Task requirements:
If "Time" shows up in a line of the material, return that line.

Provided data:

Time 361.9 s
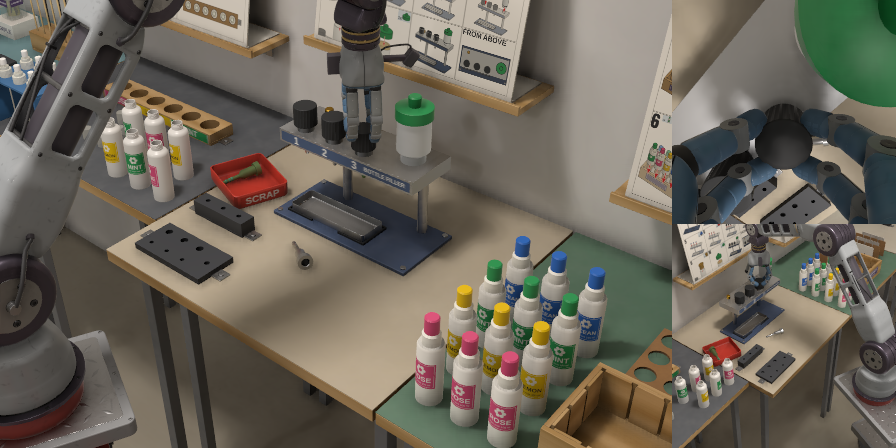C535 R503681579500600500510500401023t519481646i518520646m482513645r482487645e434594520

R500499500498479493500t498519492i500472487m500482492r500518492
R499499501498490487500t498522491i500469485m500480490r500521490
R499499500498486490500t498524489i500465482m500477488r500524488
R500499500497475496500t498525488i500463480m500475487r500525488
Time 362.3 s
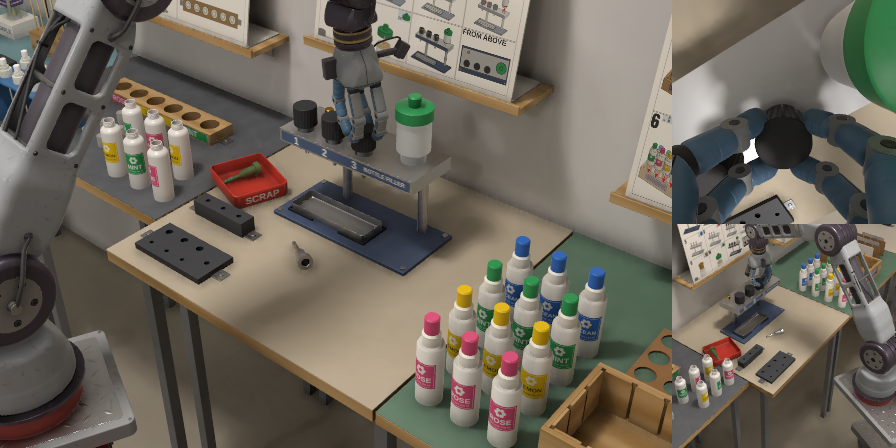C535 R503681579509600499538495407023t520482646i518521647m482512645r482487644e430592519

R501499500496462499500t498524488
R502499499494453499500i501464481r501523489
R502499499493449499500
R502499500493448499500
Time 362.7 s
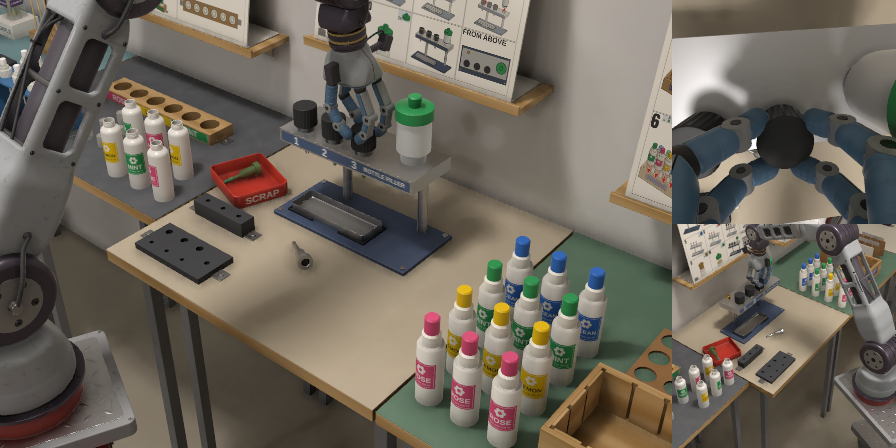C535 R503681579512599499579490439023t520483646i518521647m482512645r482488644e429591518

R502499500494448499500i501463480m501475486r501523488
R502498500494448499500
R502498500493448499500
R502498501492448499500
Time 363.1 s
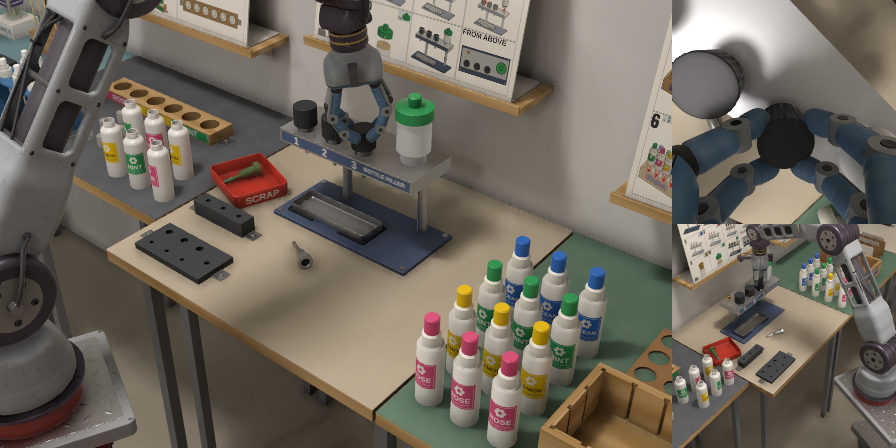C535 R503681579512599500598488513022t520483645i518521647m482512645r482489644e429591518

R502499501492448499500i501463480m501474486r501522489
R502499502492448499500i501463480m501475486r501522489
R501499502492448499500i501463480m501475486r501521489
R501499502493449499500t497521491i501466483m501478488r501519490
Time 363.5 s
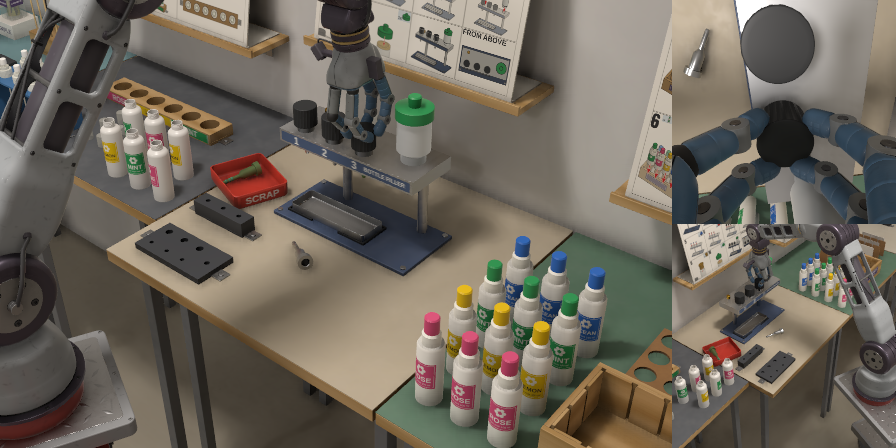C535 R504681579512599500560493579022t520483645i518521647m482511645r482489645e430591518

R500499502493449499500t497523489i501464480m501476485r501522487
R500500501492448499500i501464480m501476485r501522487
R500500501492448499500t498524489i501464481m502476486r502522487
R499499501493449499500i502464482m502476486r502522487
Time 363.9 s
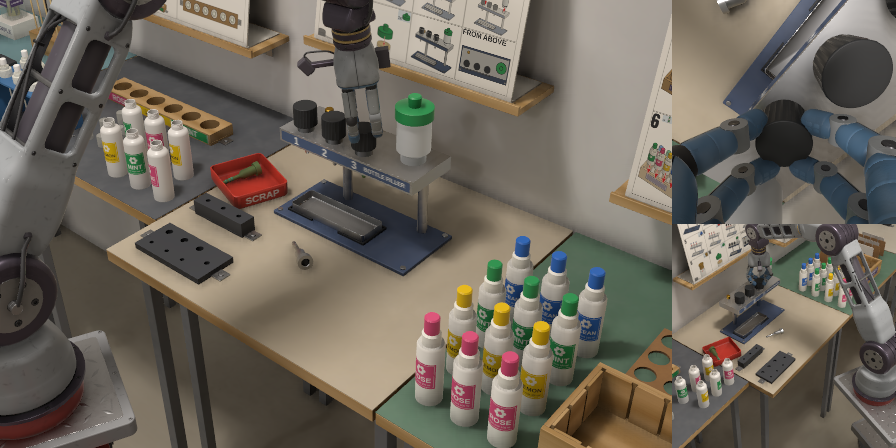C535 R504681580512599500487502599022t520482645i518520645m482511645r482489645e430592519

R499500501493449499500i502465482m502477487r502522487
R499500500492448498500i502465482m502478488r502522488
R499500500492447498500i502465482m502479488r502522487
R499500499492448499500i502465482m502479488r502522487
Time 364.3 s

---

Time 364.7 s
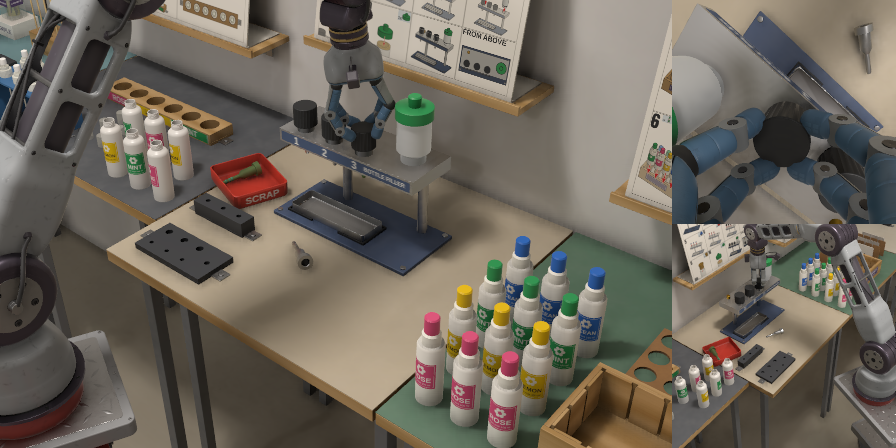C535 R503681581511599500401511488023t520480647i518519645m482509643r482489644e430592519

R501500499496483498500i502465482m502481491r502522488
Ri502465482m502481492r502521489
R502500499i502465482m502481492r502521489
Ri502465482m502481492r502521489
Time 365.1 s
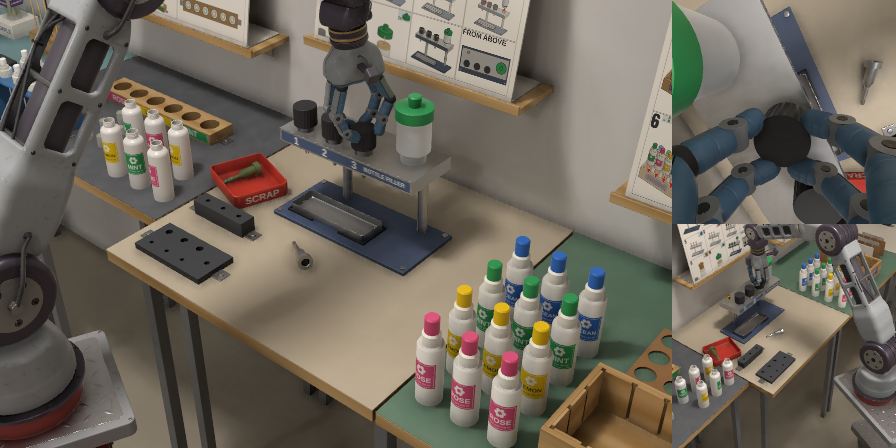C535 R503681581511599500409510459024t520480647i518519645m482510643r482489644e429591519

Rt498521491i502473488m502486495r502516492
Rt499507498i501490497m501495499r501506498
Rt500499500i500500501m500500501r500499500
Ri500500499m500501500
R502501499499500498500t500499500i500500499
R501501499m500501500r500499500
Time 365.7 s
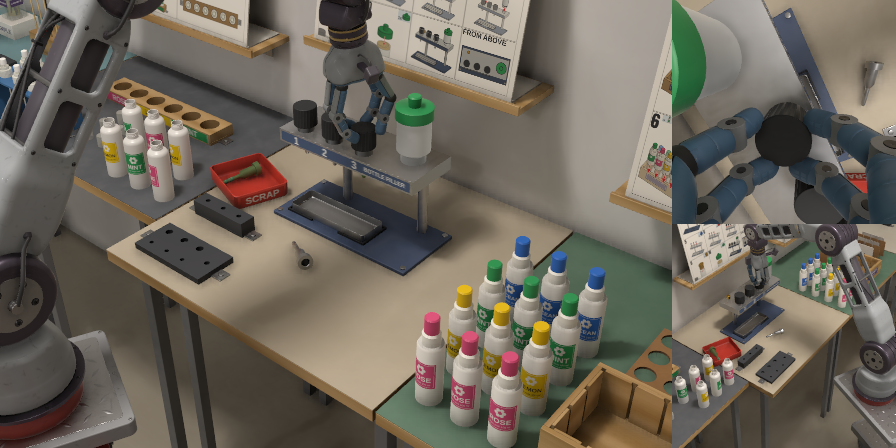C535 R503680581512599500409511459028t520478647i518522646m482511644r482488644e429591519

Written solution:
Time 361.9 s
Time 362.3 s
Time 362.7 s
Time 363.1 s
Time 363.5 s
Time 363.9 s
Time 364.3 s
Time 364.7 s
Time 365.1 s
Time 365.7 s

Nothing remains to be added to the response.